As president of the National Farmers Union, I was pleased to see recent calls to work together to improve the situation of P.E.I.’s potato farmers and rural communities. I am proud to have been elected to lead our organization, with its mandate to promote the betterment of farmers in the attainment of their economic and social goals, to promote a higher standard of community life in agriculture, and to work jointly with any other person or organizations for the attainment of its objects, among other educational and legislative goals.
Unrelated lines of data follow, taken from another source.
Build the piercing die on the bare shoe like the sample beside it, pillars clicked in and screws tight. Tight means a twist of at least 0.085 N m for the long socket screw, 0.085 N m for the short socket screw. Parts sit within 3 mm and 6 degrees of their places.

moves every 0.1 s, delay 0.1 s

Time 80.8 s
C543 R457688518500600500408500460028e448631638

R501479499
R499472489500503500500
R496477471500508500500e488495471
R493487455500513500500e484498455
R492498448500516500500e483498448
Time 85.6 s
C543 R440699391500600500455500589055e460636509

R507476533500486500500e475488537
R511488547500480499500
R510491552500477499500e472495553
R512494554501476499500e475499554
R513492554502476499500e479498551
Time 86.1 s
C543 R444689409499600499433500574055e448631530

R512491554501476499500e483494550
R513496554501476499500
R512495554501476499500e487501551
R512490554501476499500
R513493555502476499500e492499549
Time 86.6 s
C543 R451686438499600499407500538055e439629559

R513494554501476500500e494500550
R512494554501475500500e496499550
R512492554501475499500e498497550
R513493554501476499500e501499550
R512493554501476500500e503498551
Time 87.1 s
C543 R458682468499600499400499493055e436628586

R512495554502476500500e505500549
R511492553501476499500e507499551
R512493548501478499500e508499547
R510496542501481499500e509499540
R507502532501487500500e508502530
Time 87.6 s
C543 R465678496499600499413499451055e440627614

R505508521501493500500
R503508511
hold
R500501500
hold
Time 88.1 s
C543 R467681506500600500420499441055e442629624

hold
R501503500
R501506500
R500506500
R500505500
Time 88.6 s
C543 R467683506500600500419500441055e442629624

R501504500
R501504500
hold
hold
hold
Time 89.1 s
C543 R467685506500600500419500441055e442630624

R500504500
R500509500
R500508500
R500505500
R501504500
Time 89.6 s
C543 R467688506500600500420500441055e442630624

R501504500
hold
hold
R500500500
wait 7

Contrary to recently published implications, the NFU actively campaigns for the needs of farmers and is eager to be included in discussions about the fate of potato farmers on P.E.I. If the NFU on P.E.I. had been invited to participate in the private discussions that must have occurred prior to the announcement of a $4.7-million funding announcement, we would have been able to raise our concerns at the table in a spirit of co-operative and constructive discussion and debate. Calls for increased transparency, clear guardrails on spending, and a basic appreciation for the economic realities facing our farmers should be enthusiastically welcomed in a province that clearly values the benefits farms bring to our communities.
We compare the provincial government’s behind-closed-doors approach to COVID-19 support for the P.E.I. potato sector with the roll-out of federal emergency funds. While there are questions about the implementation of the federal CERB program, at least the criteria to qualify for relief has been very clearly spelled out. Additionally, the federal government is offering loans – not gifts — to businesses, which must be paid back. Yet in P.E.I. the public has no information about the criteria for the nearly $5 million offered to the Irvings’ Cavendish Farms, and the King government or Minister of Agriculture Boyce Thompson have given no indication of any repayment requirement. Since we are in a democracy, we must ask the necessary questions about these public spending decisions.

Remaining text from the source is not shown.